In this lecture, we propose an answer to these needs, by opening new avenues for Quantum Information (QI) science via the symbiosis with Attophysics (AP) and Quantum Optics (QO). To date, there are no existing platforms that can bring processes at such short time-scales to Quantum Information systems. We will illustrate how recent developments in AP aim at realizing a universal and firmly established tool to offer completely unknown solutions and avenues for QI. In particular, we will discuss how AP offers a set of stable and reproducible methods to generate massively entangled states and massive quantum superpositions [7, 8]. These methods apply, in the first place, to fundamental Quantum Information science, but with the final goal of bringing them to Quantum Technologies (QT). This will be accomplished by studying:

  1. (i)

    The detection of topology, strongly correlated systems, chirality, etc. in AP;

  2. (ii)

    The generation of entangled/quantum correlated states using conditioning methods;

  3. (iii)

    Strong-field physics and atto-second science driven by non-classical light;

  4. (iv)

    The generation of entangled/quantum correlated states in Zerfall processes;

  5. (v)

    Quantitative and measurable effects of decoherence in AP.

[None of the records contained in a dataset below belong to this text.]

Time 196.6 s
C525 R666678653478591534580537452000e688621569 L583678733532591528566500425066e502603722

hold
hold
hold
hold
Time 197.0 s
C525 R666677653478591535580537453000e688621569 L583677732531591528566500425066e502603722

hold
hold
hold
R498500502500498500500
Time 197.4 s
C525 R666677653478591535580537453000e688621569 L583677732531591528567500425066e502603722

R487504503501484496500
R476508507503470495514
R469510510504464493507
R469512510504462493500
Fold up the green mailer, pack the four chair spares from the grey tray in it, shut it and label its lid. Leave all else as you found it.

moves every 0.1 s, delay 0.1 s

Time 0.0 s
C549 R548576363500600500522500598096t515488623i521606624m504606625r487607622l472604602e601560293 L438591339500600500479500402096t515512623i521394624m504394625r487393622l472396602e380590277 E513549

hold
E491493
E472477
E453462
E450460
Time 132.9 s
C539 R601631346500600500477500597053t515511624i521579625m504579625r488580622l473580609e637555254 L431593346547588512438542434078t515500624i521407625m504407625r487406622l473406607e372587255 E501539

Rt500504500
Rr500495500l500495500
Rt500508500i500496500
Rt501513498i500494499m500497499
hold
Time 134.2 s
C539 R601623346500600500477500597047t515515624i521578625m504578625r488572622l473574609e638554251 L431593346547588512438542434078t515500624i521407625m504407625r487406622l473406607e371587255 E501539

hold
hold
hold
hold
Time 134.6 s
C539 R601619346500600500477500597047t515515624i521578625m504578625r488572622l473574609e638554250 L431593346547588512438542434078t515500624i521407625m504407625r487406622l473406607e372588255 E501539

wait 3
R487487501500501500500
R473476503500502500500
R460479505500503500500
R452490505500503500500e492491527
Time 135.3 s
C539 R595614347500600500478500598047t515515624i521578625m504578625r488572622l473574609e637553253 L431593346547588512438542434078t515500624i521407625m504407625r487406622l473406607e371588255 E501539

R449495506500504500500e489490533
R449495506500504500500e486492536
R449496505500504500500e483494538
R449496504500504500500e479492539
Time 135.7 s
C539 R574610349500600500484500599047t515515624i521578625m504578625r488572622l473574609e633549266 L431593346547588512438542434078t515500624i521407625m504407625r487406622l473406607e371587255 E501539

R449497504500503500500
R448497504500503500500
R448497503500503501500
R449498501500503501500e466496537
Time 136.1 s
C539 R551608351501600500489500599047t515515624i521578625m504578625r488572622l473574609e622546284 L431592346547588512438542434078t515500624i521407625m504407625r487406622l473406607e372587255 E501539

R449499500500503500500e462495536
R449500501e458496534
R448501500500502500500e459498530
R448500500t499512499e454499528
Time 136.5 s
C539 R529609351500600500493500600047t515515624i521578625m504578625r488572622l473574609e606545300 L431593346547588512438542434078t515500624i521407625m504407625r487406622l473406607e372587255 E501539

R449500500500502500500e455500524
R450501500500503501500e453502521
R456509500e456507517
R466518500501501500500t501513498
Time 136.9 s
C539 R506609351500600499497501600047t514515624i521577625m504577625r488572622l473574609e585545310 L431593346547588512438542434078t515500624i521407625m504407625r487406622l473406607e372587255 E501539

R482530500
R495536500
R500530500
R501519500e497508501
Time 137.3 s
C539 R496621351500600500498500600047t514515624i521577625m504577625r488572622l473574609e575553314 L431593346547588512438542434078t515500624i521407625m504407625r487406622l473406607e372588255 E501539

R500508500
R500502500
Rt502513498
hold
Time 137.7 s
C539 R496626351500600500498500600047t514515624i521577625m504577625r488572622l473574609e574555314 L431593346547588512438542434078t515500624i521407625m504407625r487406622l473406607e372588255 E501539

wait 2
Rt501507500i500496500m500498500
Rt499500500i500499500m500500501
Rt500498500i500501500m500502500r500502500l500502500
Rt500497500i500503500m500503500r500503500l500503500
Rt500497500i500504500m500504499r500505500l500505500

The lecture is organized around three projects that are being realized at ICFO:

  • European Research Council Advanced Grant “NOvel Quantum SImulAtors (NOQIA)”, run by M. Lewenstein.

  • Future and Emerging Technologies project Optical Topological Logic (OPTOLOGIC), coordinated by J. Biegert (ICFO).

  • Not-yet-financed project Attophysics and Quantum information Science (ATTOQUIS), coordinated by M. Lewenstein. This project summons experts in the fields of QO, QI, and AP who will join forces to invent new mechanisms for generating massive, controllable, robust, entangled light states, and understand the process of decoherence in them, thus identifying new laws and limits of QI. In a nutshell: Our results will set up the basis for a road map toward a novel platform of AS for QT.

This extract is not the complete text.